The State Opening of Parliament is undoubtedly a wonderful spectacle with Black Rod summoning the Commons to the House of Peers to hear the Queen deliver the Queen's Speech.
Her Majesty's in name only of course: this is the programme for the next session of Parliament; written by the Government and approved by the Cabinet.
In a year in which the forthcoming EU referendum has rather sucked the life out of other political debate, however, the Speech was focused much more on social policy and "life chances" than on the economy.
High-speed broadband access to be a right for all households, more investment in self-driving and electric vehicles, yet another commitment to build more new homes and a nod to a seven-day NHS — all interesting, but not likely to impact on most businesses unless they are involved in money laundering and tax evasion (both of which are to be tackled).
Other measures include helping low-income families to save, safeguarding national security, the already-publicised lifetime ISA and Northern Powerhouse, and better prisons helping to rehabilitate rather than just punish the convicted.
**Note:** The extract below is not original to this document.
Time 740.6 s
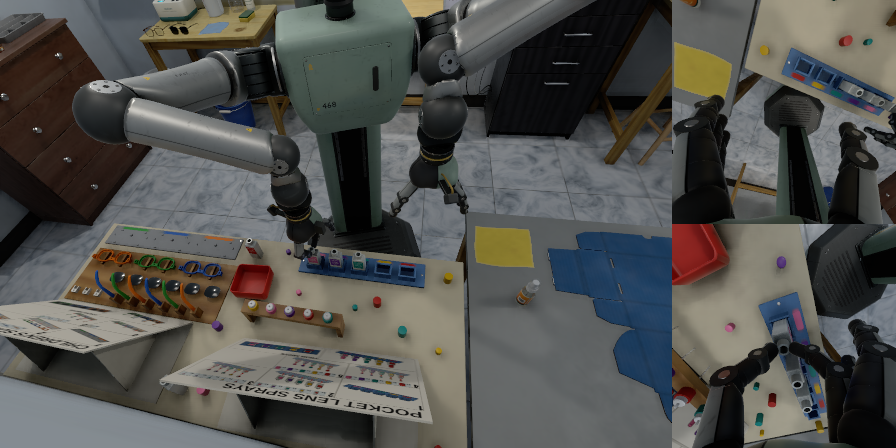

The sugary drinks tax was confirmed (to be included in the 2017 Finance Bill) and all the recent fuss about forced academisation reduced to "laying foundations for educational excellence in all schools".
A promise of upholding parliamentary sovereignty and proposals for a British Bill of Rights were the only nod to the current EU debate which is sharply dividing the Queen's audience, and that was it — all over in about eight minutes.
More than 20 Bills to be debated but most of them relate to social policies that will have little direct impact on businesses.
The key Bills
The Neighbourhood Planning and Infrastructure Bill (England and Wales) will include a new statutory framework for paying compensation, based on market value of land and, not for the first time, will aim to make the planning process more efficient.
The Intellectual Property Bill should make it easier for companies to settle intellectual property disputes out of court.
The Modern Transport Bill will, as well as the already mentioned driverless cars, feature support for the space industry.
The Digital Economy Bill will include the right to automatic compensation when broadband service goes down and aim to toughen restrictions on spam emails.
The Criminal Finances Bill provides for a new criminal offence making companies liable for stopping their staff facilitating tax evasion.
The Local Growth and Jobs Bill will enable local authorities to retain 100% of business rates levied and give combined authority mayors powers to levy business rate supplement to fund infrastructure projects.
The Pensions Bill will include improved protection for people paying into multi-employer pension schemes (known as Master Trusts).
The Education for All Bill will provide powers to convert under-performing schools in "unviable" local authorities into academies.